The lawyer for the Kelly family suggested that the Ministry of Defence treated Dr Kelly “shabbily”.
Facing cross-examination before the Hutton Inquiry into the death of the Iraq arms expert, Mr Howard denied the charge and insisted the government had not deliberately tried to name Dr Kelly covertly as the source for a BBC report about allegations of weapons intelligence tampering in the lead up to war in Iraq.
Mr Howard is the first witness to face cross-examination before Lord Hutton’s inquiry.
Quizzed by Kelly family barrister Jeremy Gompertz QC, Mr Howard said he had given factual details from his interviews of Dr Kelly to officials drawing up a Ministry of Defence statement about Dr Kelly’s contact with BBC defence correspondent Andrew Gilligan.
Mr Gompertz QC suggested that the government’s strategy for naming Dr Kelly “amounted to a parlour game for journalists… a form perhaps of 20 questions, though 21 in the case of the Times”.
Mr Howard denied this, saying: “We are not responsible for how the media put their questions to the press office.”
The inquiry heard that early drafts of a question and answer sheet for press officers regarding the ‘source’ for the BBC story, read, “there is nothing to gain by revealing the name”.
However, the final version said: “If the correct name is given, we can confirm it”.

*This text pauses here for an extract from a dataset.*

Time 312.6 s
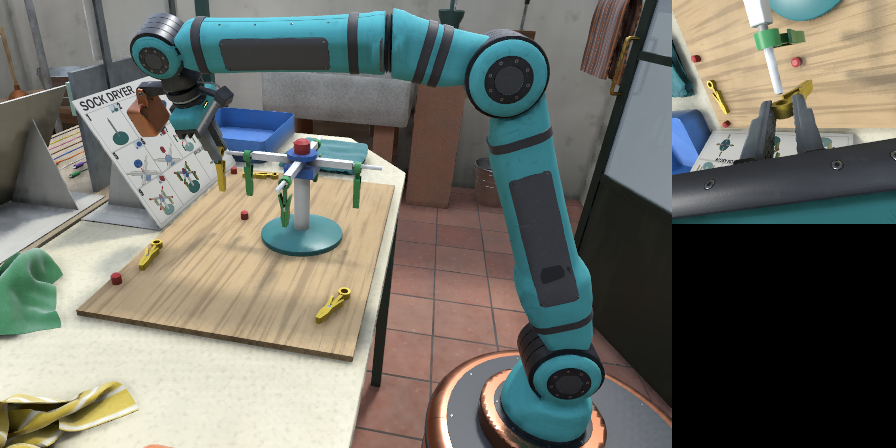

Mr Gompertz QC suggested the information in the press statement, the question and answer sheet and Downing Street briefings had meant, “any able journalist with a little research would be able to identify Dr Kelly”.
Mr Howard replied that the details that emerged might have helped but would not inevitably have been the only way to identify Dr Kelly. He added that Dr Kelly had agreed to a draft of the press statement and had been aware that his name would probably come out.

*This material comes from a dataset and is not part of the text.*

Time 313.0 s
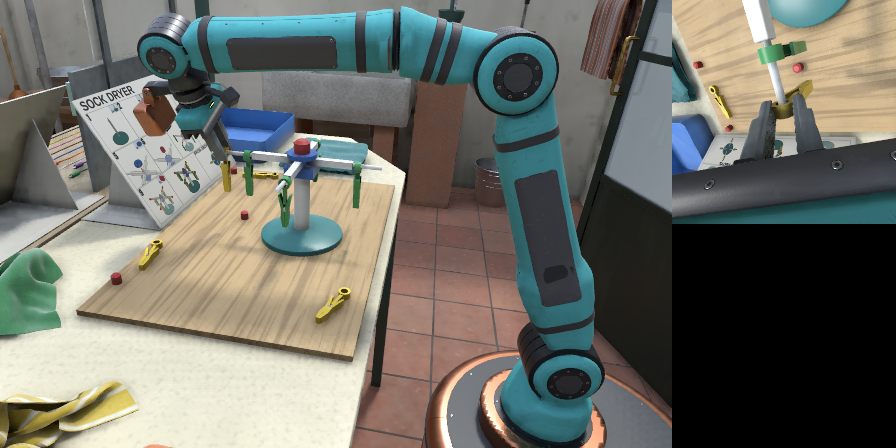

Earlier pathologist Nicholas Hunt told the inquiry that Dr Kelly’s injuries looked to be self-inflicted. He explained that there had been at least five cuts on Dr Kelly’s wrist, typical of self-inflicted injury, and there were no signs of defensive injuries or of the scientist being restrained, strangled or dragged to the spot in Oxfordshire woodland in which his body was discovered.
Dr Hunt said the major cause of the scientist’s death were the wounds to his wrist, the overdose of prescription painkiller Coproxamol he had taken and the narrowing of arteries to his heart.
He estimated that Dr Kelly died between 1615 BST on July 17th – about an hour after he went missing – and 0115 on July 18th.
Dr Kelly apparently committed suicide after being named as the source of a BBC report claiming that the government’s September dossier on Iraqi weapons had been ‘sexed up’ to provide a stronger case for war.
Tomorrow sees the return of BBC defence correspondent Andrew Gilligan and BBC news director Richard Sambrook before the inquiry panel.